Stuttgart hat Probleme. Mehr als eines. Das neue satirische Hausprogramm im Renitenztheater knöpft sich (fast) alle vor: S21, Wohnungsnot, Klinikum-Skandal und Diesel-Zoff. Und setzt noch eine wuchtige Komplikation obendrauf.

Stuttgart - Fragen Sie sich manchmal, wieso wir in Stuttgarter wider besseres Wissen S21 bauen? Und weshalb der Bahnhof ums Verrecken unter die Erde musste und nicht oben bleiben durfte? Womöglich wissen Sie’s einfach noch nicht: Ein Komet wird die baden-württembergische Landeshauptstadt treffen und alles oberhalb der Grasnarbe zertrümmern. Immerhin: Der unterirdische Bahnhof bleibt unbeschadet.

 

Dies ist die Prämisse der neuen Hausproduktion „Wohin mit Stuttgart?“, die am Donnerstag Premiere im Renitenztheater gefeiert hat. Doch die Korruption beim immer kostspieliger werdenden Milliardengeschäft ist nur eine der vielen Facetten des musikreichen satirischen Theaterstücks aus der Feder des Autors und Darstellers Thilo Seibel.

Das neue Wirtschaftswunder

Regisseur Hans Holzbecher lässt die Akteure etliche Aspekte des Katastrophenszenarios durchspielen. Schafft man es, sich rasch an die zu Beginn überzogen alberne Inszenierung zu gewöhnen und den bisweilen rasanten Dialogen zu folgen, begreift man, dass solch ein Armageddon im Kapitalismus eigentlich gar kein Anlass zur Trauer ist. Im Gegenteil: „Das wird das neue deutsche Wirtschaftswunder! Die Kurse gehen rauf, geht hier alles unter!“, trällert Björn Christian Kuhn als tänzelnder Bauunternehmer.
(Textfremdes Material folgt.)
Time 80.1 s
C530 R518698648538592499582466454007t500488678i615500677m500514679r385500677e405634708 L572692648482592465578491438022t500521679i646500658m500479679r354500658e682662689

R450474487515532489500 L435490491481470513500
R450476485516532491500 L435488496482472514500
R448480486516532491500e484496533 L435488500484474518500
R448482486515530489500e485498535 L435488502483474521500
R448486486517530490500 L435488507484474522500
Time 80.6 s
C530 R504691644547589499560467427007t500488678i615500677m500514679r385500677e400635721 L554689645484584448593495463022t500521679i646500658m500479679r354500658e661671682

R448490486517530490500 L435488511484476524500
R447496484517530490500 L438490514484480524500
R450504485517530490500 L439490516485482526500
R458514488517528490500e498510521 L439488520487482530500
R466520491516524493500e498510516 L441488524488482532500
Die vom musikalischen Leiter Andrew Zbik live mit dem Schlagzeug begleiteten Lieder überzeugen vor allem, wenn Claudia Dilay Hauf singt. Als enttäuschte Tochter eines Grünen-Politikers etwa wirft sie ihrem Vater Opportunismus vor: „Du und deine grünen Gesellen – Hauptsache keine Wähler verprellen!“

Die Entschleunigung in Person

Vom Wohnungsmarkt über den Klinikum-Skandal bis hin zum Dieselbetrug zählt „Wohin mit Stuttgart?“ so ziemlich alles auf, was hier schiefläuft. Aber auch auf der Welt. Seibel als Krösus aus Saudi-Arabien und Viola Neumann als Vertreterin des russischen Militärs bringen bald auch internationale Aspekte mit ein. Mal eher primitiv, mal sehr gescheit. Für eine genaue Betrachtung der Umstände bleibt bei solch einer thematischen Überfrachtung freilich keine Zeit. Die Handlung rast so schnell wie der Komet.
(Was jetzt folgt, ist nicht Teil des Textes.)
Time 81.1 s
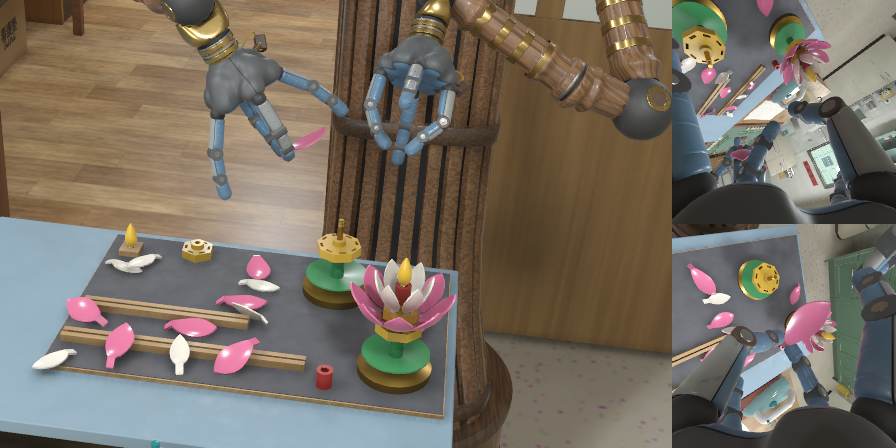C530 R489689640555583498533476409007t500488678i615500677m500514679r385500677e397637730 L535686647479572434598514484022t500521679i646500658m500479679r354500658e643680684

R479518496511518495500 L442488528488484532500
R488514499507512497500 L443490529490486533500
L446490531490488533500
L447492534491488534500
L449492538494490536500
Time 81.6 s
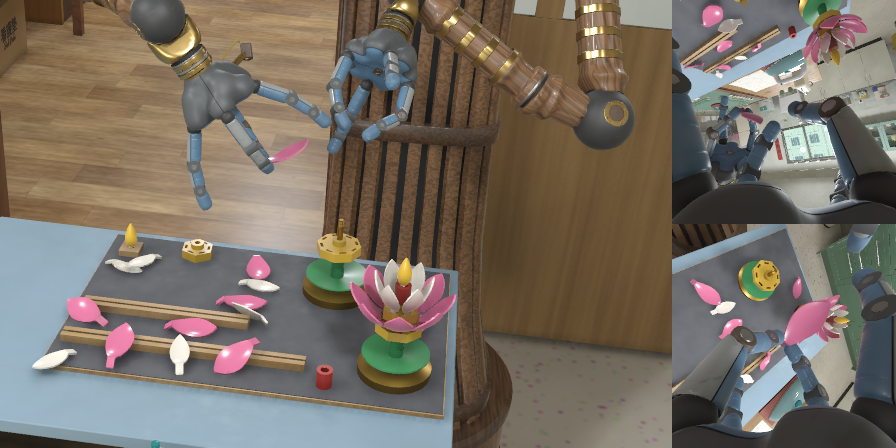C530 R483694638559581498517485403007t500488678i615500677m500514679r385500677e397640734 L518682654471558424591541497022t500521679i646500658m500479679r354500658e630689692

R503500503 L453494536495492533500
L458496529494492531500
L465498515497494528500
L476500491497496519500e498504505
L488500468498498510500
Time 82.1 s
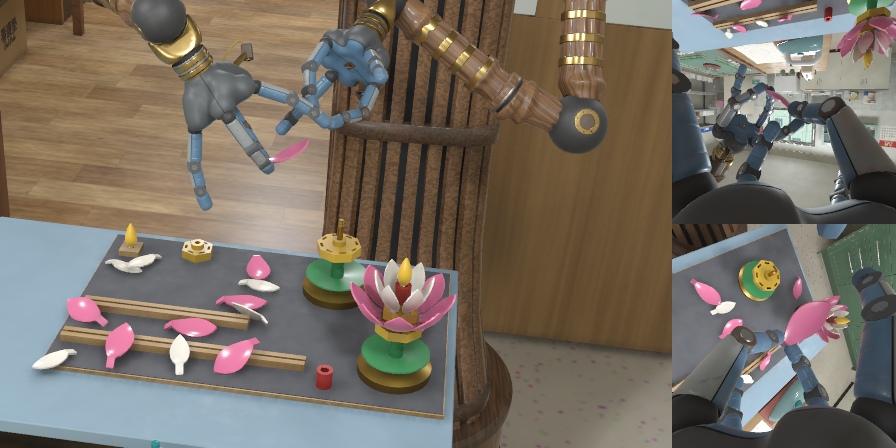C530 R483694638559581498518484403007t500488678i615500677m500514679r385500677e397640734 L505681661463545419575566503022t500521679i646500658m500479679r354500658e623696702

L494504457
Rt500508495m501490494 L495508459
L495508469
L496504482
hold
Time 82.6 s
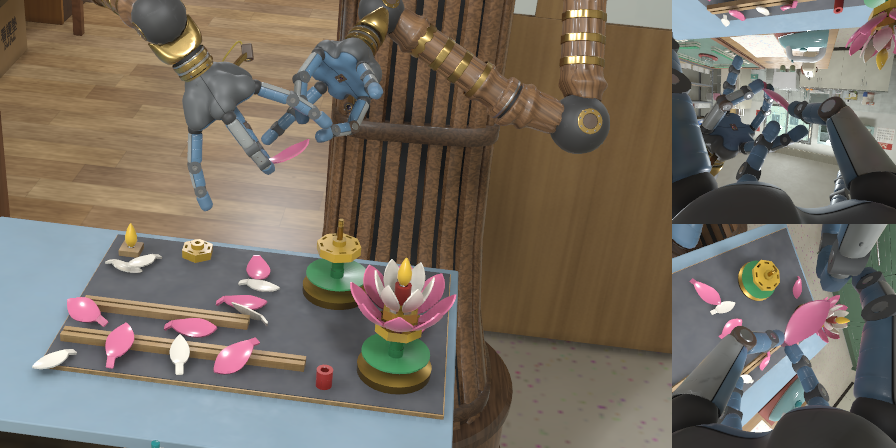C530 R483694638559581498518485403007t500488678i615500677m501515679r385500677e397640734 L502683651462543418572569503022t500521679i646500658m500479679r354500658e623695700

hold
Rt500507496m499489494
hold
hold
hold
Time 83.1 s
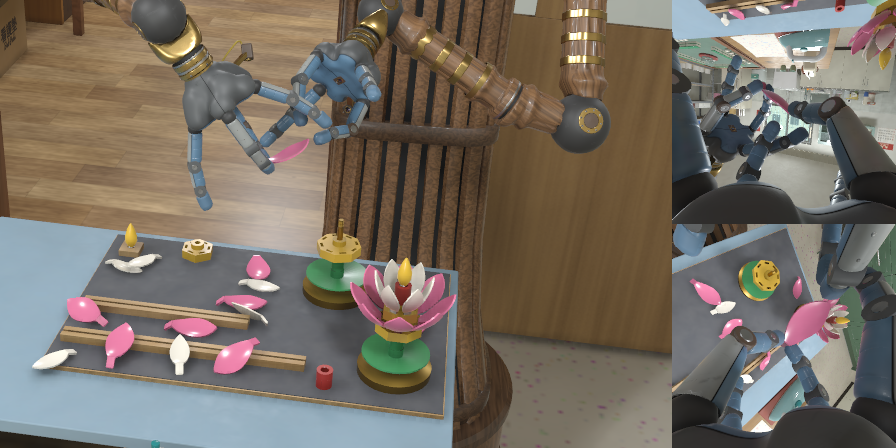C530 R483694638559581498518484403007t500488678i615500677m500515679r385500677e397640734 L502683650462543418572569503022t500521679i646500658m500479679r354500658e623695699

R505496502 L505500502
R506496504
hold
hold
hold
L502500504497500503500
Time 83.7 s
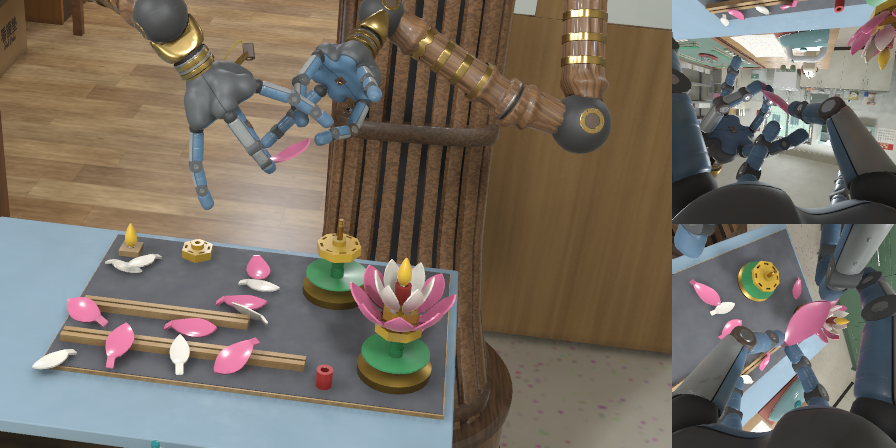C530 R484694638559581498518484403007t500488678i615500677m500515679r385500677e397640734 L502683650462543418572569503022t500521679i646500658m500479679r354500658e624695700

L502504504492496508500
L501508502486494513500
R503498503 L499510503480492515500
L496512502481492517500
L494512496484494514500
Seinen besonderen Charme versprüht „Wohin mit Stuttgart?“ deshalb auch erst in der etwas entschleunigten zweiten Hälfte. Die beginnt mit einer Videobotschaft des einstigen Ministerpräsidenten Günther Oettinger, sprich: der Entschleunigung in Person. Er wendet sich aus Brüssel an die Bewohner seiner alten Heimat: „Leider kann ich aus beruflichen Gründen zum Zeitpunkt des Einschlags nicht in Stuttgart sein“, erklärt er und leitet damit einen Reigen an Clips prominenter Gesichter ein. Famos!

Herzig trotz Problemstellen

Den musikalischen wie komödiantischen Höhepunkt markiert ein „Live Aid“-Konzert für Stuttgart. Das Ensemble wartet mit Parodien von Tina Turner bis Herbert Grönemeyer auf. Und die Moderation dieses überlebenswichtigen Ereignisses ist im Renitenztheater natürlich Chefsache – und hier verbleibt dieser Artikel der schönen Überraschung wegen bewusst kryptisch.
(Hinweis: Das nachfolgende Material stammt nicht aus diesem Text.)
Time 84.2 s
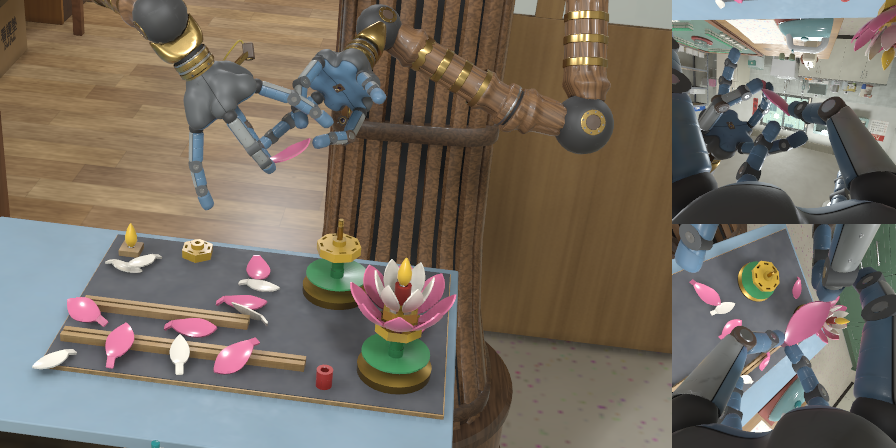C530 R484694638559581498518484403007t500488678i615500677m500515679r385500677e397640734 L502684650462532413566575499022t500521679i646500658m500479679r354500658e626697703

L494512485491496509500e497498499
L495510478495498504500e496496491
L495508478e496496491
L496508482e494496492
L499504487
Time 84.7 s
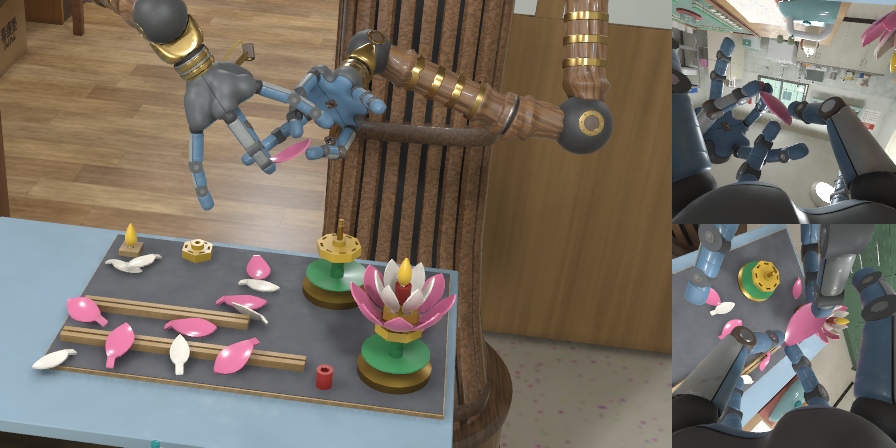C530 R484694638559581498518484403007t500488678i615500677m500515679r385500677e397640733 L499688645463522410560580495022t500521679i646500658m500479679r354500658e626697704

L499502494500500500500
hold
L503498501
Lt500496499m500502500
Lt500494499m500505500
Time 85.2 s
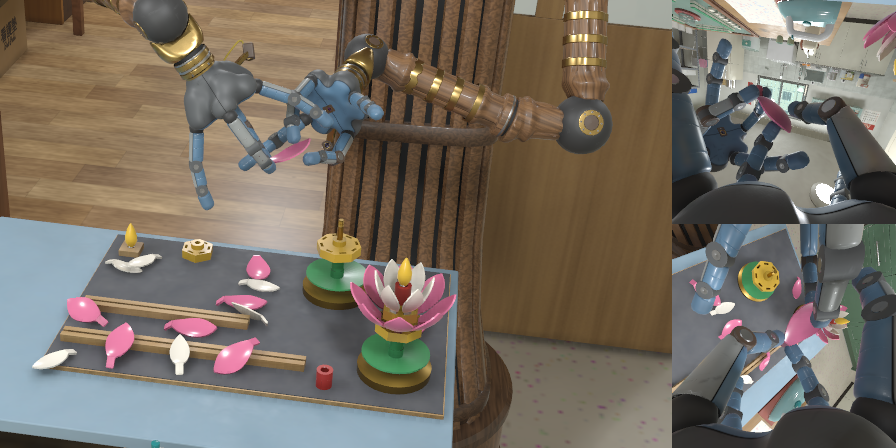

Damit kann „Wohin mit Stuttgart?“ den Anspruch aufklärerischen Kabaretts zwar kaum erfüllen. Wer die Zusammenhänge der zahlreichen angeprangerten Missstände begreifen will, wird ums Zeitunglesen nicht herumkommen. Eine herzige Hommage an diese Stadt, die man ihrer Bau- und Problemstellen zum Trotz ja doch irgendwie gut leiden kann, ist dem Renitenztheater aber allemal gelungen.